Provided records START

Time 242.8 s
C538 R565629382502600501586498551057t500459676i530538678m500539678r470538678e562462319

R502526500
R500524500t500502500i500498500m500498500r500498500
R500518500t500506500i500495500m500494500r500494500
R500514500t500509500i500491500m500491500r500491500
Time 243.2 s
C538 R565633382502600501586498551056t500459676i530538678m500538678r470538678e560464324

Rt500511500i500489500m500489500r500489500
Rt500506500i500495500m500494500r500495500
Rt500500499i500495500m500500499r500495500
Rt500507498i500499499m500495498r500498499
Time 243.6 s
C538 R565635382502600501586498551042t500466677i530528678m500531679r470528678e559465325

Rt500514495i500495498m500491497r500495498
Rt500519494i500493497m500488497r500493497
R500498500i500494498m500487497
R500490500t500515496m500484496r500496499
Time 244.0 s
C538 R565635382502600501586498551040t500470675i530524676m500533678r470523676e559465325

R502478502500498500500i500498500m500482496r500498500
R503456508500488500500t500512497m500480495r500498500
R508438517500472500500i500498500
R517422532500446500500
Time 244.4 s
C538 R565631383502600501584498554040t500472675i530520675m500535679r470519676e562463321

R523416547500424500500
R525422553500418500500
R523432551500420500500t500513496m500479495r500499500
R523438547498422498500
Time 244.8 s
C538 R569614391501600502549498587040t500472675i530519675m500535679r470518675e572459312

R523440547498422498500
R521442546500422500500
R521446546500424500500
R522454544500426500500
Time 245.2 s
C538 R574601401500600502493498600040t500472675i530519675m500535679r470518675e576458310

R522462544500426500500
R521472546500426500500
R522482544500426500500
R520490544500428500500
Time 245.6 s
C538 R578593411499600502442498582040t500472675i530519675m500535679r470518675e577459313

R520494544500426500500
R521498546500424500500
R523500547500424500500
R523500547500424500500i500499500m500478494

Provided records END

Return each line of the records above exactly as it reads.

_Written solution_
Time 242.8 s
C538 R565629382502600501586498551057t500459676i530538678m500539678r470538678e562462319

R502526500
R500524500t500502500i500498500m500498500r500498500
R500518500t500506500i500495500m500494500r500494500
R500514500t500509500i500491500m500491500r500491500
Time 243.2 s
C538 R565633382502600501586498551056t500459676i530538678m500538678r470538678e560464324

Rt500511500i500489500m500489500r500489500
Rt500506500i500495500m500494500r500495500
Rt500500499i500495500m500500499r500495500
Rt500507498i500499499m500495498r500498499
Time 243.6 s
C538 R565635382502600501586498551042t500466677i530528678m500531679r470528678e559465325

Rt500514495i500495498m500491497r500495498
Rt500519494i500493497m500488497r500493497
R500498500i500494498m500487497
R500490500t500515496m500484496r500496499
Time 244.0 s
C538 R565635382502600501586498551040t500470675i530524676m500533678r470523676e559465325

R502478502500498500500i500498500m500482496r500498500
R503456508500488500500t500512497m500480495r500498500
R508438517500472500500i500498500
R517422532500446500500
Time 244.4 s
C538 R565631383502600501584498554040t500472675i530520675m500535679r470519676e562463321

R523416547500424500500
R525422553500418500500
R523432551500420500500t500513496m500479495r500499500
R523438547498422498500
Time 244.8 s
C538 R569614391501600502549498587040t500472675i530519675m500535679r470518675e572459312

R523440547498422498500
R521442546500422500500
R521446546500424500500
R522454544500426500500
Time 245.2 s
C538 R574601401500600502493498600040t500472675i530519675m500535679r470518675e576458310

R522462544500426500500
R521472546500426500500
R522482544500426500500
R520490544500428500500
Time 245.6 s
C538 R578593411499600502442498582040t500472675i530519675m500535679r470518675e577459313

R520494544500426500500
R521498546500424500500
R523500547500424500500
R523500547500424500500i500499500m500478494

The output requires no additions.